ダンテはどんよりと濁った雨雲を見上げ、その顔を濡らす。
服をうっすらと湿らせる程度の小雨だ。
この程度の雨量のためにどこかで雨宿りするのも癪だし、事務所まであと少しなのだから、と構わずダンテは歩き出す。
帰る前に事務所へ電話したらこのみが出たので、きっと彼女は帰りを待ってくれているだろう。
事務所へ戻ったらこのみの顔が見れると思うと、自然と急ぎ足になった。
雨が目に入らないよう、俯きがちに歩いていたダンテは、前方に人影があることに中々気が付かなかった。
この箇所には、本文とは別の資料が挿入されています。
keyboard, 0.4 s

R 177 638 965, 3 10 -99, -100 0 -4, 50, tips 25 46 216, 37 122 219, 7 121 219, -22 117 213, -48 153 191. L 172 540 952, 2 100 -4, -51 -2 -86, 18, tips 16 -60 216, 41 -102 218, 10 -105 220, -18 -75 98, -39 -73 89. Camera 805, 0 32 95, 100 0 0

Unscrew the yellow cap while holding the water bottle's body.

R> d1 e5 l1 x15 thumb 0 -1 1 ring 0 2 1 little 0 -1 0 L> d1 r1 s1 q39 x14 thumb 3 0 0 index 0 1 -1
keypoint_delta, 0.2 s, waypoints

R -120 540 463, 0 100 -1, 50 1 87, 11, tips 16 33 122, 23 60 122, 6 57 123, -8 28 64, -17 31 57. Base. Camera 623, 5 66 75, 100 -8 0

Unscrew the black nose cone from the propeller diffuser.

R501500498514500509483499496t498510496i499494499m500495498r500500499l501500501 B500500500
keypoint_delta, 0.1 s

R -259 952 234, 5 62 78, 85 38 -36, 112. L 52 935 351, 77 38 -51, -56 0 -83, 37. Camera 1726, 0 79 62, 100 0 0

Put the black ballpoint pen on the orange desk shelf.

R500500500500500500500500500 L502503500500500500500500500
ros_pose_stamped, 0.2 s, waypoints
視界の端にチラリと映り込んだ影が気になって顔を上げると、見覚えのある傘があった。
「このみ」
その名を呼んで傘の元へ駆ける。
このみは傘を軽く持ち上げて、空模様とは裏腹に晴れやかな笑顔をダンテに向けた。
「ダンテ、おかえり。傘持ってないだろうと思ってお迎えにあがりました」
このみは手に持っていたもう一本の傘を開いて、ダンテに差し出した。
それを受け取ったダンテは、濡れた体を傘の下へ収める。
「こっち向いて」
何かと思ってこのみを見下ろすと、鼻先にハンカチを押し付けられた。
どうやら精一杯腕を伸ばして雨に濡れた顔を拭いてくれているようだが、若干勢いが余りすぎている。
けれどそうされるのも悪い気はしなくて、ダンテは苦笑しながらそれを受け入れた。
このみのハンカチは洗い立ての良い香りがする。
彼女に似た匂いだ。
「サンキュー」
「帰ったらきちんと乾かそうね」
このみはまたにっこり笑うと、ダンテと並んで雨の降る街を歩き出した。
隣を歩くこのみの小さな歩幅に合わせて、ダンテはゆっくりと歩を進める。
ダンテ1人で歩く時よりも断然ゆったりとしたペースだ。
先ほどまであんなに早く家へ戻りたいと考えていたのに、今はそんなことは思わない。
雨にうっすら濡れた服が気持ち悪いはずなのに、このみがいさえすればそんなことはどうでも良いらしい。
「あ、ここ……」
それまで雨だというのに楽しげに歩いていたこのみは、寂れたスラム街の一角で立ち止まった。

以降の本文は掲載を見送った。